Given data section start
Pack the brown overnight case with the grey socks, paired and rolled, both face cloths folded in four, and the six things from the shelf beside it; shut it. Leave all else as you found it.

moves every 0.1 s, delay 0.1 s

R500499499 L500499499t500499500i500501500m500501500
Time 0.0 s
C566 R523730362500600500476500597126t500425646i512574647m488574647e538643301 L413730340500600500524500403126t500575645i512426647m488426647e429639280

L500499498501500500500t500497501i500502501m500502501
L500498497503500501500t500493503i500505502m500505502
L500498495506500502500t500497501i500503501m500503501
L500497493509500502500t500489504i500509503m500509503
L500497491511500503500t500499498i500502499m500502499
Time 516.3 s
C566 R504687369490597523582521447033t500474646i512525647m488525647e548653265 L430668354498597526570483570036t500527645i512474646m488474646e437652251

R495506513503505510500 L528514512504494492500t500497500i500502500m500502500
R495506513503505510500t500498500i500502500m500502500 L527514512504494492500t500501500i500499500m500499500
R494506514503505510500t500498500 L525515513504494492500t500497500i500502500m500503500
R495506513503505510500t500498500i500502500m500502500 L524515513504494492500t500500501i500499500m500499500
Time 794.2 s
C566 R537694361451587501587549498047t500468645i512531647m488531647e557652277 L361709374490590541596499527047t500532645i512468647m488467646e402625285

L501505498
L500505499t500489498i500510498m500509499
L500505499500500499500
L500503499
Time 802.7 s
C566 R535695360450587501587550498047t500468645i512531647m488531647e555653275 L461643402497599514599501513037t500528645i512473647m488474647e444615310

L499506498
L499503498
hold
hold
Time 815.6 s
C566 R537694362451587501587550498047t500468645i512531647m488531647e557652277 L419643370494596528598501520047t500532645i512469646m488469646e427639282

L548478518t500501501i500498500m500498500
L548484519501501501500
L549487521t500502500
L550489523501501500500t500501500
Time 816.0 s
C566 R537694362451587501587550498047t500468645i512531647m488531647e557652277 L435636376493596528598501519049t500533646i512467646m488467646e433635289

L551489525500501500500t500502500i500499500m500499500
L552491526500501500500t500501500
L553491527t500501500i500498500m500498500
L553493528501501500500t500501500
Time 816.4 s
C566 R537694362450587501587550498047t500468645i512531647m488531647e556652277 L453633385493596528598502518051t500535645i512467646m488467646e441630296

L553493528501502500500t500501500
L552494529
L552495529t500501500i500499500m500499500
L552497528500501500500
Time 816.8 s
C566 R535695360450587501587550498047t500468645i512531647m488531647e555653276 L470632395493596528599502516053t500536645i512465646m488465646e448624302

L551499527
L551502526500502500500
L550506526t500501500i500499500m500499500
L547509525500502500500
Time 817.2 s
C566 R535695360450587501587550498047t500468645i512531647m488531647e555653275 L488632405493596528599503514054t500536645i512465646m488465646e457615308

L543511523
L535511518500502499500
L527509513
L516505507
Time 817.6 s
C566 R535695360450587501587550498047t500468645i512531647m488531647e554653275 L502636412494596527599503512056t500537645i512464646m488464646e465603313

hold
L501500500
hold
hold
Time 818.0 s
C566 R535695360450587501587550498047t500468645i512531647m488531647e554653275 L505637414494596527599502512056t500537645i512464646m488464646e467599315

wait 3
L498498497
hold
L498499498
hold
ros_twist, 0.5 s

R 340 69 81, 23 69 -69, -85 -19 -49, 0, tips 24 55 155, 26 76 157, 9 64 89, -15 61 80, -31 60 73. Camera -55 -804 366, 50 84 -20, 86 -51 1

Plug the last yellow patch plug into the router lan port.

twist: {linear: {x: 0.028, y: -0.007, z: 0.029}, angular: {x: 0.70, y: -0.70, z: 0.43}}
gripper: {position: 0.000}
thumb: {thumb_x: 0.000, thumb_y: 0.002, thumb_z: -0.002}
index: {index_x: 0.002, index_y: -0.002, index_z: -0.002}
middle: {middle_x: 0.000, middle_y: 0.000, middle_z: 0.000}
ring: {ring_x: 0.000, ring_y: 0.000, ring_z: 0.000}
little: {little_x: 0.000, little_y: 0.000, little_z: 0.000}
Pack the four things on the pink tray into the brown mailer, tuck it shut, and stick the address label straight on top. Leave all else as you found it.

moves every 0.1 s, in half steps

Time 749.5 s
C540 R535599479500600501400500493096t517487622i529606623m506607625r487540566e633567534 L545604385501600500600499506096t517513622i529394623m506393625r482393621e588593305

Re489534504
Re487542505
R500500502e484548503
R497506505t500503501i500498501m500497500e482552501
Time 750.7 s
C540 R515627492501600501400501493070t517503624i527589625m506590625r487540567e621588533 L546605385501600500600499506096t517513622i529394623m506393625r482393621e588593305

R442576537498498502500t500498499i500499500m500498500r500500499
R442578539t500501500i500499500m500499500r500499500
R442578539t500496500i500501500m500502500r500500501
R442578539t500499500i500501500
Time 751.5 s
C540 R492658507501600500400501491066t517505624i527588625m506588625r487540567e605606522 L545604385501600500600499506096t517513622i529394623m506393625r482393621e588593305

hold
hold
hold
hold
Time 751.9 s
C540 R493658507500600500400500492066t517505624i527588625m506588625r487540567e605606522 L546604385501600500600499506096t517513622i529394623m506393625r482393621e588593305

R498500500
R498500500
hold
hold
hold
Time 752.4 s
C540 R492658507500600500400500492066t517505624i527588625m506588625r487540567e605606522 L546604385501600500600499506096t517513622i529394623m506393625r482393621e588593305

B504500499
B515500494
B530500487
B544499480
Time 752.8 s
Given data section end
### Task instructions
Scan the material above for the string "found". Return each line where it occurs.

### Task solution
Pack the brown overnight case with the grey socks, paired and rolled, both face cloths folded in four, and the six things from the shelf beside it; shut it. Leave all else as you found it.
Pack the four things on the pink tray into the brown mailer, tuck it shut, and stick the address label straight on top. Leave all else as you found it.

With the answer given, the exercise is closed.